This is my R code trying to retrieve the same data:

# SETTING UP
library(rscopus)
set_api_key("XXXXXX")

# QUERY SCOPUS
res <- scopus_search("DOI(10.7717/peerj.5210)", view="COMPLETE")
df <- gen_entries_to_df(res$entries, scrub = T)

abs <- abstract_retrieval(df$df$eid, "eid")

# TRANSFORM results into bib format
cat(bibtex_core_data(abs))

This is the results I obtain with the R code above, which is missing the "correspondence_address1":

@article{deCastro-Arrazola2018Spatialdesert,
author = {Indradatta deCastro-Arrazola and Joaquín Hortal and Marco Moretti and Francisco Sánchez-Piñero},
address = {Universidade Federal de Goiás;CSIC - Museo Nacional de Ciencias Naturales (MNCN);Universidad de Granada, Facultad de Ciencias;Eidgenössische Forschungsanstalt für Wald, Schnee und Landschaft WSL},
title = {Spatial and temporal variations of aridity shape dung beetle assemblages towards the Sahara desert},
journal = {PeerJ},
year = {2018},
volume = {2018},
number = {9},
pages = {-},
doi = {10.7717/peerj.5210}
abstract = {Copyright 2018 deCastro-Arrazola et al.Background: Assemblage responses to environmental gradients are key to understand the general principles behind the assembly and functioning of communities. The spatially and temporally uneven distribution of water availability in drylands creates strong aridity gradients. While the effects of spatial...}
muschellij2 commented 3 years ago

The bibtex_core_data function processes the list output from the Scopus API, so when you say "missing", it means it's not added into the output via the code (there is no correspondence to what Scopus BibTeX gives and rscopus).
Looking further, it doesn't seem like this in indicated in coredata of:

abs$content$`abstracts-retrieval-response`$coredata

If the information is in there, please send a pull request that changes https://github.com/muschellij2/rscopus/blob/master/R/bibtex_core_data.R.

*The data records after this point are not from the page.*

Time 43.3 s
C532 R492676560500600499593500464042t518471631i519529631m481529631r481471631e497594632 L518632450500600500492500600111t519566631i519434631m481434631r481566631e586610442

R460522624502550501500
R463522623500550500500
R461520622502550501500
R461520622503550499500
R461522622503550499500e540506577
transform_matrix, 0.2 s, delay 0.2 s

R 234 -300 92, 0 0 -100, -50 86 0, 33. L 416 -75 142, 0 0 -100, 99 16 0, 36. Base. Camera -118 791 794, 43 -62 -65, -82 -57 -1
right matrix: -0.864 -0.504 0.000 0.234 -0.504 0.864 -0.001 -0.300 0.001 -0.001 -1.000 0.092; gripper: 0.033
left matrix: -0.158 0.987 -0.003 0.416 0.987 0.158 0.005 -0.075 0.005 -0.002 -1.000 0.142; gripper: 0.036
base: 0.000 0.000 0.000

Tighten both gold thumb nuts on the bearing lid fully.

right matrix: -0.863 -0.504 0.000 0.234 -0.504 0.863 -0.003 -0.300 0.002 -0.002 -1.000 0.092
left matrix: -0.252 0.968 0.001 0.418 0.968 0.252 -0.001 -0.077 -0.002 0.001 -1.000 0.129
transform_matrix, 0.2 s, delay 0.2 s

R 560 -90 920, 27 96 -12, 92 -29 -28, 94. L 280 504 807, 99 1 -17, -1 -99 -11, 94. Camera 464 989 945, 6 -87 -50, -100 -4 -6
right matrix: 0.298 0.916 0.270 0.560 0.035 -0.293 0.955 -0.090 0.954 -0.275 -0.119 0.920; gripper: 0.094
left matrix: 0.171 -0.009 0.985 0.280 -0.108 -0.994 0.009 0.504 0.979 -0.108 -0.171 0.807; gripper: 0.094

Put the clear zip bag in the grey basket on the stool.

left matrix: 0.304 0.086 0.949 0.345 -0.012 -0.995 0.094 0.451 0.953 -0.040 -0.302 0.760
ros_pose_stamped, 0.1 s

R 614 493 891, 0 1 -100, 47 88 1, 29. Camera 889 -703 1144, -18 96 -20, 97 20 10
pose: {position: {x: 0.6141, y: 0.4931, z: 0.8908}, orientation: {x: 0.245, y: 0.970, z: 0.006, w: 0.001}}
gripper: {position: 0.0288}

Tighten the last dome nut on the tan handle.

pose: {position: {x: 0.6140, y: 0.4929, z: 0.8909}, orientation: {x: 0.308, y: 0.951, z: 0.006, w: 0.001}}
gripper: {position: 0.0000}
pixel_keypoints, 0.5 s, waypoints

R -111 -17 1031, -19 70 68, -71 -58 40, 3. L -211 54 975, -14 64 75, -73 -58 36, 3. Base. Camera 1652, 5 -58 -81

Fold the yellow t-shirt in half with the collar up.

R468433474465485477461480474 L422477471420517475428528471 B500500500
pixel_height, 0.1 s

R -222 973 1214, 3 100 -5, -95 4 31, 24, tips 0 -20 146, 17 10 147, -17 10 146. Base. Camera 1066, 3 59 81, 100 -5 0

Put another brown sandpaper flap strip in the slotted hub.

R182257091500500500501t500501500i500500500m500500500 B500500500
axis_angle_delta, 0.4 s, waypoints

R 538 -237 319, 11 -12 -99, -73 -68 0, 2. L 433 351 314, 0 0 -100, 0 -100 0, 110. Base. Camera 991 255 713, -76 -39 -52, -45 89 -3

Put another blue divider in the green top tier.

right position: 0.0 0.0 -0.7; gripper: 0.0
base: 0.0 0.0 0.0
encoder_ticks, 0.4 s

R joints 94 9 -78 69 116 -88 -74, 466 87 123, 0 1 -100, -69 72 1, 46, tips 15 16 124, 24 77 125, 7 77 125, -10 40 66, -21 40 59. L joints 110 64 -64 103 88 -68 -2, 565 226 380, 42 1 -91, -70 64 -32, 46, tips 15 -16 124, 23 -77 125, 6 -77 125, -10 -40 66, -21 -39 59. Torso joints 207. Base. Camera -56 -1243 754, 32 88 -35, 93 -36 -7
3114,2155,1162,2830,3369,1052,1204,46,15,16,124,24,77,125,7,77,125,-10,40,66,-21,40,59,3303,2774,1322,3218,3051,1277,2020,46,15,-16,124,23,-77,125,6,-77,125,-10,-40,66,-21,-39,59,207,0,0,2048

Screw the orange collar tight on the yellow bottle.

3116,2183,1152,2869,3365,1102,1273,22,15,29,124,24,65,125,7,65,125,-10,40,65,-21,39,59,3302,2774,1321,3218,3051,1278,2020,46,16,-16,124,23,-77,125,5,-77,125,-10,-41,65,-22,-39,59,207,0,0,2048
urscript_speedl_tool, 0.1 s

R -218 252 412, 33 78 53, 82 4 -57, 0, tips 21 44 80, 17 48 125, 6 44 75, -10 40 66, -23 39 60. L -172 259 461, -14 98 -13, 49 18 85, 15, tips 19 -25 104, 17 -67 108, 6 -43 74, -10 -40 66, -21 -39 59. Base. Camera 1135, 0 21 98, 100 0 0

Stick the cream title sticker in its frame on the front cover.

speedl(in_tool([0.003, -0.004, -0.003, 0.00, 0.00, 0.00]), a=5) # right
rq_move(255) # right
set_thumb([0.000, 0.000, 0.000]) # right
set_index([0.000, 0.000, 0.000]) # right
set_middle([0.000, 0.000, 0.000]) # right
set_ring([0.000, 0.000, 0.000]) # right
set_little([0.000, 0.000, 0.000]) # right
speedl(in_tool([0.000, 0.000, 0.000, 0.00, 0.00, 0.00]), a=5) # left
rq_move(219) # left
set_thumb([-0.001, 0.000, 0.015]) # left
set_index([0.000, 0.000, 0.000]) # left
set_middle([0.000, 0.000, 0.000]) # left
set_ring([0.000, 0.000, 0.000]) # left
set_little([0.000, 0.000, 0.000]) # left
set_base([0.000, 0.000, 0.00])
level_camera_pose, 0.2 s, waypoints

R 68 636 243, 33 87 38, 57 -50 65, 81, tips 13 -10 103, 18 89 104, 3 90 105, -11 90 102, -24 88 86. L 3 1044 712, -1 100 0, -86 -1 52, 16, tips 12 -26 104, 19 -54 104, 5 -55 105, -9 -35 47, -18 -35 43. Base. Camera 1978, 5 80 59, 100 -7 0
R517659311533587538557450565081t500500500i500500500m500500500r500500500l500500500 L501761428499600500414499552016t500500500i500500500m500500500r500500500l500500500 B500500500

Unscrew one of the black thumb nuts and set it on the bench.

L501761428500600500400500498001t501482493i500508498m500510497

muschellij2 commented 3 years ago

It seems to be located here (without the email):

x = abs$content$`abstracts-retrieval-response`
x$item$bibrecord$head$correspondence

Please send a Pull Request changing the code to incorporate this if you'd like.

indradecastro commented 3 years ago

Thanks for the effort.

However, the title of the issue clearly states that I would like to retrieve the email address. As the issue is not solved I would keep it open. Or re label it as an "enhancement".

If we discover that the Scopus API does not allow retrieving emails, this thread should clearly state it so that future readers do not try to use rscopus to retrieve emails with no luck.

anyway, thank you.